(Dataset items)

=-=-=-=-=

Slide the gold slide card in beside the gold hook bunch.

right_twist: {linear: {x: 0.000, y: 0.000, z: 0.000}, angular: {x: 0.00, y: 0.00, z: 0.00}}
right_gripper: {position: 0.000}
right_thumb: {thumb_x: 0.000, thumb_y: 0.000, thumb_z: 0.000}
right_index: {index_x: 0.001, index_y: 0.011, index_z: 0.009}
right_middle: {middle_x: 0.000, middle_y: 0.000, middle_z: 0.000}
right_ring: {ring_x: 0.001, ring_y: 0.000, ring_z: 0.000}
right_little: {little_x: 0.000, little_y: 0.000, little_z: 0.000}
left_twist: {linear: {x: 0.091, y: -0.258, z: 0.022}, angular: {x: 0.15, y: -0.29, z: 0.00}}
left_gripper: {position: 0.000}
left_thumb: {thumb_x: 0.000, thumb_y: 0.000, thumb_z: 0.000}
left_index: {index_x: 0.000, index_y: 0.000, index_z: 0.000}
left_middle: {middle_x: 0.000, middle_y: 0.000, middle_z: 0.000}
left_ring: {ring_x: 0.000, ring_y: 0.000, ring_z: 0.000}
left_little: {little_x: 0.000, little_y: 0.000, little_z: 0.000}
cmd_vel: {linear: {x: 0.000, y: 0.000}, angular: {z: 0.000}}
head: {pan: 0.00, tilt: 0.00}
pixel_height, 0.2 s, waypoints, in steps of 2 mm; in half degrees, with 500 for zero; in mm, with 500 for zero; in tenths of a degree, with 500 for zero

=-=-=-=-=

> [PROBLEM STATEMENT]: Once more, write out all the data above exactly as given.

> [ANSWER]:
Slide the gold slide card in beside the gold hook bunch.

right_twist: {linear: {x: 0.000, y: 0.000, z: 0.000}, angular: {x: 0.00, y: 0.00, z: 0.00}}
right_gripper: {position: 0.000}
right_thumb: {thumb_x: 0.000, thumb_y: 0.000, thumb_z: 0.000}
right_index: {index_x: 0.001, index_y: 0.011, index_z: 0.009}
right_middle: {middle_x: 0.000, middle_y: 0.000, middle_z: 0.000}
right_ring: {ring_x: 0.001, ring_y: 0.000, ring_z: 0.000}
right_little: {little_x: 0.000, little_y: 0.000, little_z: 0.000}
left_twist: {linear: {x: 0.091, y: -0.258, z: 0.022}, angular: {x: 0.15, y: -0.29, z: 0.00}}
left_gripper: {position: 0.000}
left_thumb: {thumb_x: 0.000, thumb_y: 0.000, thumb_z: 0.000}
left_index: {index_x: 0.000, index_y: 0.000, index_z: 0.000}
left_middle: {middle_x: 0.000, middle_y: 0.000, middle_z: 0.000}
left_ring: {ring_x: 0.000, ring_y: 0.000, ring_z: 0.000}
left_little: {little_x: 0.000, little_y: 0.000, little_z: 0.000}
cmd_vel: {linear: {x: 0.000, y: 0.000}, angular: {z: 0.000}}
head: {pan: 0.00, tilt: 0.00}
pixel_height, 0.2 s, waypoints, in steps of 2 mm; in half degrees, with 500 for zero; in mm, with 500 for zero; in tenths of a degree, with 500 for zero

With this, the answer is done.